Разумеется, среди студентов встречались и посерьезнее люди. Поселить в их кругу социальные идеи Ханыков считал очень важным. И в этом Ханыкова всегда одобрял Михаил Васильевич Петрашевский. Познакомился с ним Ханыков у Плещеева, тогда студента-восточника, при поступлении в университет. Желание учиться, призыв к тому — вот чем поначалу увлек Петрашевский вчерашнего гимназиста, возбужденного историческим чтением и героя своего видевшего в Великом Петре, который учился и преобразовывал всю жизнь… «Будем взаимно, товарищественно образовываться, и тогда мы преобразуем себя, других, целое общество». Слова Михаила Васильевича упали на добрую почву. И вчерашний гимназист, благополучно сочетав в своем понятии систему Фурье с реформами Петра и в том провидев будущность России, уже не мог по натуре своей не увлекать за собою других. Даже тем, кого знал на здравствуй и прощай, говорил без конца про Фурье, а зацепив, заохотив, — давал книги.

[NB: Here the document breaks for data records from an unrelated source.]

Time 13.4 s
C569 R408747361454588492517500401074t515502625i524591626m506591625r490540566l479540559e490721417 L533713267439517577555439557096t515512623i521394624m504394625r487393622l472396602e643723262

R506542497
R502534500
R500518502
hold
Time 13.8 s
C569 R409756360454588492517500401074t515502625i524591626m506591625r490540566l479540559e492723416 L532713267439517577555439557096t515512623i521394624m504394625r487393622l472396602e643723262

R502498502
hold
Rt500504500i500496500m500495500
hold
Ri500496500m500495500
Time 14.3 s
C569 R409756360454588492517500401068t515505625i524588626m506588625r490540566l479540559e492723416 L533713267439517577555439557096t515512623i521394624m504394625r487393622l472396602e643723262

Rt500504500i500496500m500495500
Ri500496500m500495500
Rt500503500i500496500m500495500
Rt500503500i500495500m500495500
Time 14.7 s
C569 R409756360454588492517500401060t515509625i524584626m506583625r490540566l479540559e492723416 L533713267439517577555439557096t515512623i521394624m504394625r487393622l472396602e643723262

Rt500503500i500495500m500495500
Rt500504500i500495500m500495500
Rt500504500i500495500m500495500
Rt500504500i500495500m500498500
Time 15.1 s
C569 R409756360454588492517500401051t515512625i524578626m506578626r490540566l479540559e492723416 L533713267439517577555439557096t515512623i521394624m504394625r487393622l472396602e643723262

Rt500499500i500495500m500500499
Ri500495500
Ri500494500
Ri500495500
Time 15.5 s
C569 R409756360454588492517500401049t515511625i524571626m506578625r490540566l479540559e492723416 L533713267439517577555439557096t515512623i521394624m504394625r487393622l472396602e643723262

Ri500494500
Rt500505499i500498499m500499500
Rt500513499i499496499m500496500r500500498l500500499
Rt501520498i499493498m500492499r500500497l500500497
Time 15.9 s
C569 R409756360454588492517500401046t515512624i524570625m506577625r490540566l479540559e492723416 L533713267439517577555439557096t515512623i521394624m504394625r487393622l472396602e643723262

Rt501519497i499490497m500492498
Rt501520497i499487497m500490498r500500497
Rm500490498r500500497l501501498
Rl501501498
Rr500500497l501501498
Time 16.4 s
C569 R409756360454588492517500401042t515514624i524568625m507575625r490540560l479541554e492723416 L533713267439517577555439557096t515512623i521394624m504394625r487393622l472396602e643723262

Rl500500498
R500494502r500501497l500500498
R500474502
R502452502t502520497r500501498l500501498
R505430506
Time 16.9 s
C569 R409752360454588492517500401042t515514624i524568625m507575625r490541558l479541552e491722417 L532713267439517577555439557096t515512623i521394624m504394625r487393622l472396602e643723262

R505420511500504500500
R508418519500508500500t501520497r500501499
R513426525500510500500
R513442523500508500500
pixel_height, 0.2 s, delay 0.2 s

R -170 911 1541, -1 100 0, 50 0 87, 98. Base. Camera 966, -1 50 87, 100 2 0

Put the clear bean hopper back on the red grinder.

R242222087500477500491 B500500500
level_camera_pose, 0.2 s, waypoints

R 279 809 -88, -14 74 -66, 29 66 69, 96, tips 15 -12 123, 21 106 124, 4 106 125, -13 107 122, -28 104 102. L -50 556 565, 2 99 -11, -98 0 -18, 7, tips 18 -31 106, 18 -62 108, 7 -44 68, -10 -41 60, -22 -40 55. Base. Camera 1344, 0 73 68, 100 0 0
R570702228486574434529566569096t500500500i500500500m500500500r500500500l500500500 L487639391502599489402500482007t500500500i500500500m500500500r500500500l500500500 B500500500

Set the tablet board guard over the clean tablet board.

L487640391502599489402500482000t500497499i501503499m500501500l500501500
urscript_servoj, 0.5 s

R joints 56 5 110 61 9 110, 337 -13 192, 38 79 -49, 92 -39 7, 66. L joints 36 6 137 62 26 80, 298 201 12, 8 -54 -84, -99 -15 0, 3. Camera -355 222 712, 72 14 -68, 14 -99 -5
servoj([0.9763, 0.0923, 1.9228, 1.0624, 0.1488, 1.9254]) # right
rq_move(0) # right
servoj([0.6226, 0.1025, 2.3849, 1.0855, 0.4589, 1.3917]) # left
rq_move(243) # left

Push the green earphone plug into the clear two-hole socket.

Он был пропагатор от рождения. Кажется, даже старики-генералы сумели это понять, да Ханыков, впрочем, этого не скрывал, на вопрос о причинах либеральных идей и мнений ответил прямо, что первая — в его темпераменте. Но главным это было едва ли. В натуре заключалось предрасположение, не более. Главным же было — влияние эпохи, разлад между правительством и обществом, он так и объявил генералам. Вот что подало повод к брожению умов, к нравственному раздражению, которое не проходило, напротив, усиливалось и от этого, и от разлада вообще — теории с практикой, искусства с жизнью, божества с человечеством. Между тем теория Фурье предлагала лекарство ото всей этой «язвы века», все разлады приводила к единству!
Как же мог он утаить такое лекарство от приятелей своих и знакомых? И могли ли они после того, что от него узнавали, не искать сочинений Фурье?! А дальше — нанизывалась цепочка, и подчас не одна. Скажем, от его однокашника Ипполита Дебу-второго — к брату, к другу Ахшарумову, а там и к Европеусу, и к Кашкину… Для изучения и распространения фурьеризма заводились новые вечера, и Ханыков старался ни одного не пропустить — не говоря уж о пятницах Михаила Васильевича. Петрашевского Ханыков почитал учителем. Подражал ему даже в одежде, ходил в такой же широкополой шляпе и плаще-альмавиве… По совету учителя он принялся описывать деятельность кружков, где бывал, но болезнь, не отпускавшая прошлую зиму, помешала и в этом деле. А жаль. Из этакой летописи, думалось Ханыкову, даже старики-скалозубы усмотрели бы ясно, что не со злым умыслом, которого они так домогались, собирались кружки, но что самое роковое злоумышление заключалось в самой эпохе, в духе века… «Совершеннейшее противуречие слов учения с былями жизни вокруг» породило эти кружки подобно тому, как родило Гоголя, Лермонтова, молодого Достоевского, Белинского, Герцена: «удивительное время наружного рабства и внутреннего освобождения!»